A new study published conducted exploratory analyses to examine the quality of data and reporting in two large, publicly available datasets on stroke and diabetes, widely used in clinical prediction models.
Study
Two popular, publicly available health datasets with likely poor data provenance were selected for their high download counts and relevance to clinical prediction model research. One dataset focused on stroke and the other on diabetes, with both accessed from Kaggle on August 27, 2025. The current study aimed to highlight data provenance issues in clinical prediction models using these datasets.
Each dataset was evaluated using nine TRIPOD+AI data provenance items, and exploratory analyses were conducted to assess authenticity, including checks for simulated data, unexpected correlations among variables, abnormal distributions, and duplicate rows. Public Kaggle discussions about data provenance were also reviewed, and concerns were raised with Kaggle.
Google Scholar was searched to identify peer-reviewed articles that used these datasets for model development or validation, and full texts were screened for inclusion. Exclusions included non-peer-reviewed works and non-English articles. The authors noted that this search strategy likely underestimated the use of these datasets because studies that did not include direct Kaggle links would not have been captured.
Inconsistencies in reporting were documented, along with checks for dataset origin disclosures and reviews of statements about ethical approval and potential clinical use. Policy uptake was examined via Altmetric and Overton. Author affiliations by country were analyzed, and research volume over time was plotted using OpenAlex.
Results
An assessment of two widely used Kaggle health datasets for clinical prediction model research uncovered major concerns about data provenance and authenticity. Out of 653 research outputs identified, 125 published articles developed or validated clinical prediction models using these datasets.
Evaluation using nine TRIPOD+AI items revealed serious deficiencies in both datasets: neither provided information on when, where, why, or how the data were collected, nor could authenticity be independently verified.
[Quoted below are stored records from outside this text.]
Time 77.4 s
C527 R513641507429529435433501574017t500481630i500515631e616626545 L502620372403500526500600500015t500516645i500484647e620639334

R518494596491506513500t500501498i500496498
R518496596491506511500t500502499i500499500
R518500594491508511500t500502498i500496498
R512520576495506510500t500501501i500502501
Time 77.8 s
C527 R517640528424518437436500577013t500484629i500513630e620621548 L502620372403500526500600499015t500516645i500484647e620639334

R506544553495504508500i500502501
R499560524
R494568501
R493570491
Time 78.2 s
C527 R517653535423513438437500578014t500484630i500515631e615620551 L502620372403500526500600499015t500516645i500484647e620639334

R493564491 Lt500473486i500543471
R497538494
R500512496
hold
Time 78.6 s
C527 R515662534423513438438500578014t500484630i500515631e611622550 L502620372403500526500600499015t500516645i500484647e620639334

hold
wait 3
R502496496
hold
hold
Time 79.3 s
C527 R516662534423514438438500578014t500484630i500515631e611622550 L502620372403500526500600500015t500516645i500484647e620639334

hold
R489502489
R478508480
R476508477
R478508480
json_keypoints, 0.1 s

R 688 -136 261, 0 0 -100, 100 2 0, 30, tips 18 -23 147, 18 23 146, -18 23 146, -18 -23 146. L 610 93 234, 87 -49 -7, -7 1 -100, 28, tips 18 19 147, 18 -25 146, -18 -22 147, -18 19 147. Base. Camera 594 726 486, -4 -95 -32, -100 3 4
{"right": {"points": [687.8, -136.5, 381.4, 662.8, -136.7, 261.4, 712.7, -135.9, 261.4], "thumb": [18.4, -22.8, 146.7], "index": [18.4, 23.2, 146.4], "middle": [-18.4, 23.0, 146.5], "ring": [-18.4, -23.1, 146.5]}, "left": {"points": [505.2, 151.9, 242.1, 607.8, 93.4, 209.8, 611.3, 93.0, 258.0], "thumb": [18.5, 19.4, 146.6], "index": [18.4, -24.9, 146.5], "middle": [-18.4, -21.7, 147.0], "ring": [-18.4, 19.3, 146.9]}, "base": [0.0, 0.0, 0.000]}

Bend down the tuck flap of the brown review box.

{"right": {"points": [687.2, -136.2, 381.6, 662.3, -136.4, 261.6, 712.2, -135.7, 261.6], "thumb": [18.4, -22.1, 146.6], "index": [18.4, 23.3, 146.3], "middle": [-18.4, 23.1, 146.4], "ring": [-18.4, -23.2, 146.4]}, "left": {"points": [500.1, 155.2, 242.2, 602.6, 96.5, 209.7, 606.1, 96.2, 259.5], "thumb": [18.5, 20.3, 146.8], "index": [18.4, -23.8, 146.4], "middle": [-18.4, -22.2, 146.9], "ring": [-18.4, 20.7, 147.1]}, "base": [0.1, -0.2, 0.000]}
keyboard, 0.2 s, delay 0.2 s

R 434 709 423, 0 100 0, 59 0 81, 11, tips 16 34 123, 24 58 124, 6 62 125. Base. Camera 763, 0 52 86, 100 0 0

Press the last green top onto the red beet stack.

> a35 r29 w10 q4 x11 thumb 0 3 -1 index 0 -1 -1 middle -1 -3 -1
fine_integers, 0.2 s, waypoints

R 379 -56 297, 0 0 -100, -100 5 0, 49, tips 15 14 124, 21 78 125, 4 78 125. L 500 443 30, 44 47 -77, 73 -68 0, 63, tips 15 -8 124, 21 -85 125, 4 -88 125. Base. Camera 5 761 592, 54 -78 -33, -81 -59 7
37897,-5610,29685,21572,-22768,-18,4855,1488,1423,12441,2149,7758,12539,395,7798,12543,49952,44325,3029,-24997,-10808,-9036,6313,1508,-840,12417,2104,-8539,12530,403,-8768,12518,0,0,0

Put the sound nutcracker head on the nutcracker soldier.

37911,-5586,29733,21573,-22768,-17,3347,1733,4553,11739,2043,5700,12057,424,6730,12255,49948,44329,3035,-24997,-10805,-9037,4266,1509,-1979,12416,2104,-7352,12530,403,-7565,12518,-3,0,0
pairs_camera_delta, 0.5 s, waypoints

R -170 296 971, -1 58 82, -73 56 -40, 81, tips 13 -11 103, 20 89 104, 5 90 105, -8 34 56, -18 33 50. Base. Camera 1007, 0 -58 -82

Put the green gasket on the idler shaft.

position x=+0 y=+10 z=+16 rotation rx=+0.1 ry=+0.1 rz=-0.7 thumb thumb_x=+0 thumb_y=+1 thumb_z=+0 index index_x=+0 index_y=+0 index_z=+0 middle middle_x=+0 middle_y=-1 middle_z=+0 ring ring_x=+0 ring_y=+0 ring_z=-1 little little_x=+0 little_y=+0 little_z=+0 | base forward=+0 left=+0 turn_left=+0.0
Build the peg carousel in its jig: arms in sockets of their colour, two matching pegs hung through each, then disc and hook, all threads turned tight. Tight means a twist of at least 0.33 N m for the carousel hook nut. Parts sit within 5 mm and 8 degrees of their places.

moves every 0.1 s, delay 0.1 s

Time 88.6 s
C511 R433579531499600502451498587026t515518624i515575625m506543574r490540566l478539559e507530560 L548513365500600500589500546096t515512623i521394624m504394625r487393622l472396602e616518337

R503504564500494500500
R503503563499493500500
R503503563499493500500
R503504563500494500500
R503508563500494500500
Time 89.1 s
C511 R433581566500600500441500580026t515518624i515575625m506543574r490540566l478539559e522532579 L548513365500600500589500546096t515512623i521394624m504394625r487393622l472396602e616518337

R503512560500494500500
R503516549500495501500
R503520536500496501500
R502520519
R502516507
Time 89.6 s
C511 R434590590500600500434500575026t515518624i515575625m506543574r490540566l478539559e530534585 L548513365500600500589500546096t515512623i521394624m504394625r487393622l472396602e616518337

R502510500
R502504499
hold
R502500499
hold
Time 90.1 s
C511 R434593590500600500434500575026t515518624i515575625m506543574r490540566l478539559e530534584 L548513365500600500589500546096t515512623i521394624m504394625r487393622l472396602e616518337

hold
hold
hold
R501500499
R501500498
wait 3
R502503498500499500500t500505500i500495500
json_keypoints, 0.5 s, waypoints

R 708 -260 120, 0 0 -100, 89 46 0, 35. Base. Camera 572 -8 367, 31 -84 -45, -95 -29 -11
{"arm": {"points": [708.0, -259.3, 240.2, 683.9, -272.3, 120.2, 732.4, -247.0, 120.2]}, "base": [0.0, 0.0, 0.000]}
Both datasets failed all nine TRIPOD+AI data provenance assessment items.
The stroke dataset included 5,110 cases, which contained irregular patient IDs, improbable blood glucose and age distributions, and unrealistically little missing data. Similarly, the diabetes dataset comprised 100,000 cases that contained repetitive and unnatural values, artificial correlations, and many duplicate entries. Together, these findings indicate that both datasets are likely synthetic, fabricated, or otherwise unreliable and therefore unsuitable for research or clinical application.
The 125 included articles originated from 32 countries. However, reporting on ethical approval was rare, and most articles lacked sufficient information about data provenance. Only a small number described their data sources, and the majority did not meet basic transparency standards.
Nevertheless, these datasets were widely cited and frequently used to make recommendations for clinical care. Of the 125 studies, three models showed evidence of potential use in practice, one was cited in a medical device patent, and 86 review articles referenced these models.
Some articles described actual or potential use in clinical settings, and 11 studies developed web- or app-based prediction tools with graphical user interfaces, two of which were publicly accessible. None of the studies were referenced in policy documents.
The number of publications using these datasets has continued to rise, despite ongoing concerns about the quality and authenticity of the underlying data.
Conclusion
The current study highlights the urgent need to address the use of unreliable data in clinical prediction model research. Reliable data and transparent methods are essential to ensure trustworthy clinical decisions and safeguard patient care. The authors recommend action by journals, publishers, data repositories, researchers, and clinicians to improve standards and promote responsible research practices.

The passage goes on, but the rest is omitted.